As India’s financial markets evolve and diversify, investors are increasingly exploring non-traditional assets for returns and diversification. Commodity-Linked Securities (CLS) have emerged as an innovative instrument that bridges financial markets with the real economy. These securities offer exposure to commodity price movements without requiring direct investment in physical commodities.
In this blog post, we decode the structure, types, benefits, and challenges of CLS, with a focus on their relevance to Indian investors, issuers, and regulators.
What Are Commodity-Linked Securities?
Commodity-linked securities are financial instruments—typically bonds or notes—whose returns are tied to the price performance of one or more commodities. These could include:
- Precious metals (Gold, Silver)
- Energy (Crude oil, Natural gas)
- Agricultural commodities (Wheat, Cotton, Soybean)
- Industrial metals (Copper, Aluminum)
Unlike traditional debt securities with fixed or floating interest rates, the payoff in CLS varies based on commodity price movements, making them a hybrid of fixed-income and derivative features.
Types of Commodity-Linked Securities
1.Principal-Protected CLS
- Structure: Investors receive full principal at maturity, plus a return linked to commodity prices.
- Example: A 5-year bond where you get ₹100 back at maturity + 60% of gold price appreciation.
- Target audience: Risk-averse investors seeking exposure without risking principal.
2. Non-Principal-Protected CLS
- Structure: Investors’ returns and even principal may vary based on commodity price performance.
- Use case: Higher risk-reward, often suited for HNIs and institutional investors.
3. Commodity Index-Linked Notes
- Tied to indices like Bloomberg Commodity Index (BCOM) or S&P GSCI.
- Offers broad exposure across multiple commodities.
4. Commodity Notes with Secured Options
- Embeds call/put options on commodities, often used by sophisticated investors.
- Customizable payout structures (capped, floored, leveraged returns).
Commodities-Linked Securities In Indian Context
Regulatory Escape
- CLS issuance in India is currently limited, and largely governed under SEBI and RBI guidelines on structured products, derivatives, and securitization.
- The RBI has explored using CLS for sovereign borrowing or raising funds against strategic reserves (like gold or crude oil).
Key Developments
- Sovereign Gold Bonds (SGBs) are a close cousin—while not CLS in the purest form, they mimic CLS characteristics: returns are partly linked to gold price + fixed interest.
- Indian corporates are exploring offshore CLS issuance via ECBs or Masala bonds linked to global commodity prices.
Benefits Of Commodity-Linked Securities
1. Diversification
- CLS add an uncorrelated asset class to portfolios, reducing overall risk.
2. Inflation Hedge
- Commodities often outperform during inflationary periods. CLS allow investors to hedge purchasing power erosion.
3. Yield Enhancement
- Non-principal-protected CLS can offer higher returns than traditional debt if commodity prices move favorably.
4. Customization
- Structures can be tailored to specific commodity views, investor profiles, and risk tolerances.
Risks Involved
While promising, these securities come with their own set of risks:
Price Volatility: Commodity markets are highly volatile, affected by geopolitical events, weather, and demand-supply imbalances.
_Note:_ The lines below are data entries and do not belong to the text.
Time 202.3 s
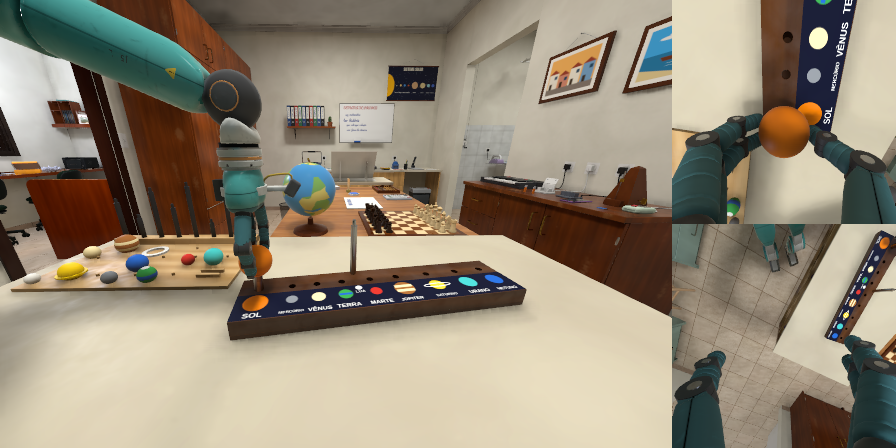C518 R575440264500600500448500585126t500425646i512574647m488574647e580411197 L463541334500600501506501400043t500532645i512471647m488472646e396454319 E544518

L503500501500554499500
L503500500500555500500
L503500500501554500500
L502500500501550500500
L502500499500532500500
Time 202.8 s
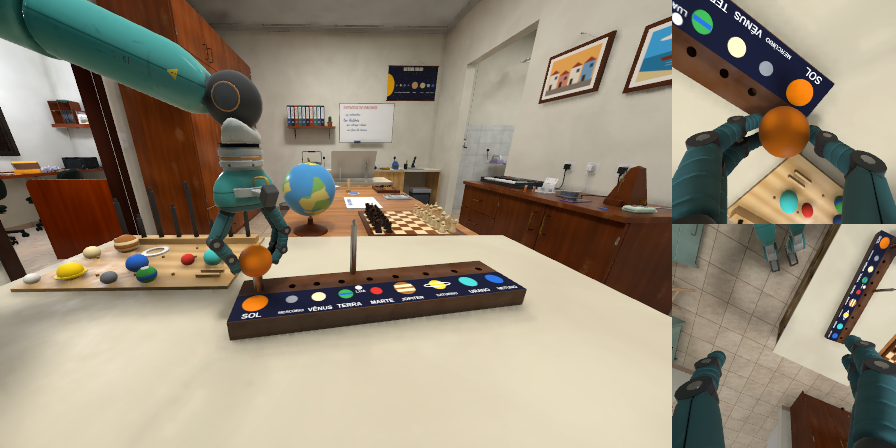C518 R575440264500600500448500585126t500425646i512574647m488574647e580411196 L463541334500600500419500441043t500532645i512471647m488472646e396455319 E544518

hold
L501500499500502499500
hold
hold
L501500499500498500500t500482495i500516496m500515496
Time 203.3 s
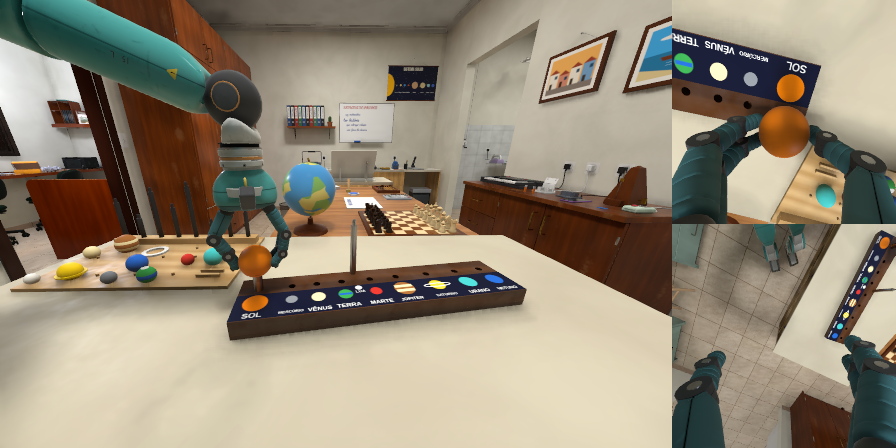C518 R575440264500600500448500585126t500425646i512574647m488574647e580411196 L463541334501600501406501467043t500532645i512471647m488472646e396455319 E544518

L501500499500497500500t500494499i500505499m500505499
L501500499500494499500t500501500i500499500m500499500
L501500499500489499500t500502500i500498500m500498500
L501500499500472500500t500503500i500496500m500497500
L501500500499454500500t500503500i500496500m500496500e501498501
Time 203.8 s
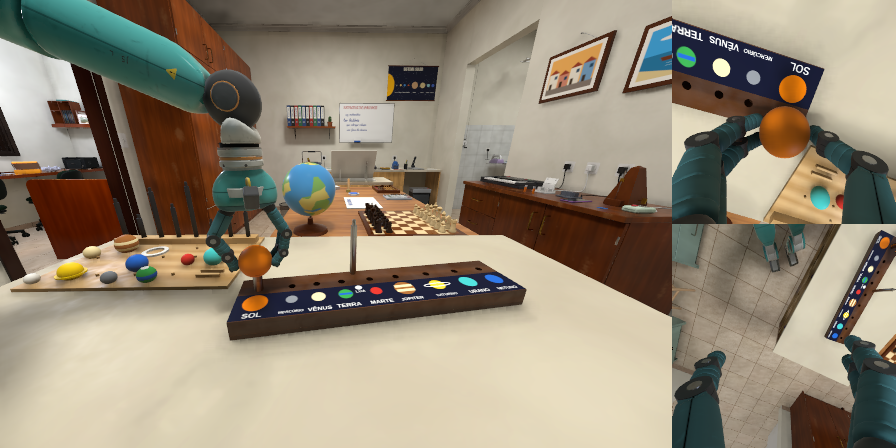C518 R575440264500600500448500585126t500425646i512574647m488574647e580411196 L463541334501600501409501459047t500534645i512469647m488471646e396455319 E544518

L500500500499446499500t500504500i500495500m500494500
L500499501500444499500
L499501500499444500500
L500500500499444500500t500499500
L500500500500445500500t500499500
Liquidity Risk: Some instruments, especially structured notes, may not have an active secondary market.
Counterparty Risk: In derivatives, the other party may default on its obligation.
Complexity: The structure and pricing of some securities can be difficult for retail investors to understand.
Who Should Consider Investing?
Commodity-linked securities are ideal for:
Experienced Investors: Those with a good understanding of market dynamics and risk tolerance.
Investors Seeking Diversification: To balance portfolios with non-equity assets.
Hedgers: Businesses or individuals exposed to commodity price risks.
Retail investors should approach with caution and preferably invest through ETFs or mutual funds to mitigate risks.
Examples in the Indian and Global Market
India:
Nippon India ETF Gold BeES: Tracks domestic gold prices.
ICICI Prudential Commodity Fund: Invests in commodity-linked instruments and related equities.
Global:
iShares S&P GSCI Commodity-Indexed Trust: Offers exposure to a broad commodity index.
Goldman Sachs Commodity Index-linked Notes: Structured notes linked to global commodity performance.
Conclusion
Commodity-linked securities offer a compelling way to gain exposure to global commodities, hedge against inflation, and diversify portfolios. However, they are not without risks, including price volatility and complexity. By understanding their structure and choosing the right type of instrument, investors can make informed decisions aligned with their financial goals.
Before investing, assess your risk appetite, investment horizon, and seek professional advice if needed. For retail investors, starting with commodity ETFs or mutual funds may be the most accessible and prudent route.